3. **Instruction-based models** (QWQ-32B) underperform across all datasets compared to reasoning-focused models like DeepSeek-V3, which achieves ~30 on GPQA (vs. QWQ-32B’s ~20).
### Interpretation
- **Model Size vs. Performance**: Larger open-source models (e.g., LLaMA 3.1-70B) outperform smaller variants (8B) but still lag behind closed-source models.
- **Closed-source Advantage**: Proprietary models (Claude 3.5, GPT-4o) demonstrate superior reasoning capabilities, particularly on GPQA, suggesting optimized architectures or training data.
- **Instruction vs. Reasoning**: Models like DeepSeek-V3 (reasoning-focused) outperform instruction-based models (QWQ-32B) on GPQA, highlighting the importance of reasoning capabilities for complex tasks.
- **GPQA as a Bottleneck**: All models score poorly on GPQA, indicating it is a highly challenging dataset requiring advanced reasoning skills.

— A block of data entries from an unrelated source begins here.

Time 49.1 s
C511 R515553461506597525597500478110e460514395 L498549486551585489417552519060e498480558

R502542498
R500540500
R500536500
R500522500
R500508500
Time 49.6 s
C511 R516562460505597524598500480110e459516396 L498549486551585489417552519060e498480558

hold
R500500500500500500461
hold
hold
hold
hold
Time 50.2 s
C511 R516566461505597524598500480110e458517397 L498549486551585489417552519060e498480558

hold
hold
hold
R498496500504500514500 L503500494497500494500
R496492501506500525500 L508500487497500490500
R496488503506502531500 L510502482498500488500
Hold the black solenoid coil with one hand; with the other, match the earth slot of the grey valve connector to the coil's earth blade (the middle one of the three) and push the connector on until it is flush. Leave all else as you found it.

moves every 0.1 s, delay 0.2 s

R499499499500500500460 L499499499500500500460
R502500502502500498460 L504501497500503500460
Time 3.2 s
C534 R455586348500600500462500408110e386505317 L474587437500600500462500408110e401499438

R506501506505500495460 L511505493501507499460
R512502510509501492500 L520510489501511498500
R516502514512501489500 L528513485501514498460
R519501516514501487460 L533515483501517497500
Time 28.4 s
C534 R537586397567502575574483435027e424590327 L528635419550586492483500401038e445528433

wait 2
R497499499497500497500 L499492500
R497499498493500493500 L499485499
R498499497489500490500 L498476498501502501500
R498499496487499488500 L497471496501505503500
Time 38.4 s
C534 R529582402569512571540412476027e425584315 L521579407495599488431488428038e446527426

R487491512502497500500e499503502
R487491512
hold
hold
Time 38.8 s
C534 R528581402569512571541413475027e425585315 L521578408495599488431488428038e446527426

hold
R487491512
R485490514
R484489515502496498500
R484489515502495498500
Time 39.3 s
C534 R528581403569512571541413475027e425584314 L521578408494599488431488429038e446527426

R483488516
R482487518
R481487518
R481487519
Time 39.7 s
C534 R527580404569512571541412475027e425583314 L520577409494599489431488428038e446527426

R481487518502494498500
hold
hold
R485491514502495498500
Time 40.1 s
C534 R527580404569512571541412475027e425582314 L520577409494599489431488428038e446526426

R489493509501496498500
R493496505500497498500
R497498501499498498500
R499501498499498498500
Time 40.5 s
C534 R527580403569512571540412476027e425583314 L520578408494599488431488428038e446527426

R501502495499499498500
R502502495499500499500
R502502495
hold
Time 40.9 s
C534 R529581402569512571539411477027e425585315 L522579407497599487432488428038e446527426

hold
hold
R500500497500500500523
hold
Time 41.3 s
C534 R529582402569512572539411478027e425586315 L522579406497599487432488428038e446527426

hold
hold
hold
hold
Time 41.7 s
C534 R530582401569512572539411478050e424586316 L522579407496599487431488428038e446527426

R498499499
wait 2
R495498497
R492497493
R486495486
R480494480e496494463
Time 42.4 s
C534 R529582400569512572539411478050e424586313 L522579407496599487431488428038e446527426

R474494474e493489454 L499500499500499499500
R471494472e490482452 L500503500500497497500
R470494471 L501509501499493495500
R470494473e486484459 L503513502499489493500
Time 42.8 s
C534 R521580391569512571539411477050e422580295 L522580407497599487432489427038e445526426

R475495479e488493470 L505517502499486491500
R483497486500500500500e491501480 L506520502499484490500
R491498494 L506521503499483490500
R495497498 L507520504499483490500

### Spatial Grounding & Trend Verification
- **Legend Placement**:
- Open-source: Top-left of first chart
- Closed-source: Top-right of second chart
- Instruction vs. Reasoning: Top-left of third chart
- **Color Consistency**: All colors in legends match bar colors across charts (e.g., red = Qwen 2.5-72B in all contexts).
- **Trend Validation**:
- Open-source models show a downward trend on GPQA (e.g., LLaMA 3.1-70B drops from ~68 to ~15).
- Closed-source models maintain higher scores across datasets (e.g., GPT-4o scores ~70–80).
### Critical Insights
- **Open-source Limitations**: While competitive on general tasks (HotpotQA/GSM8k), open-source models lack the reasoning depth for specialized benchmarks like GPQA.
- **Closed-source Dominance**: Proprietary models achieve near-human-like performance on reasoning tasks, underscoring the gap between open and closed ecosystems.
- **Instruction vs. Reasoning Tradeoff**: Instruction-based models excel at following directions but struggle with abstract reasoning, whereas models like DeepSeek-V3 balance both.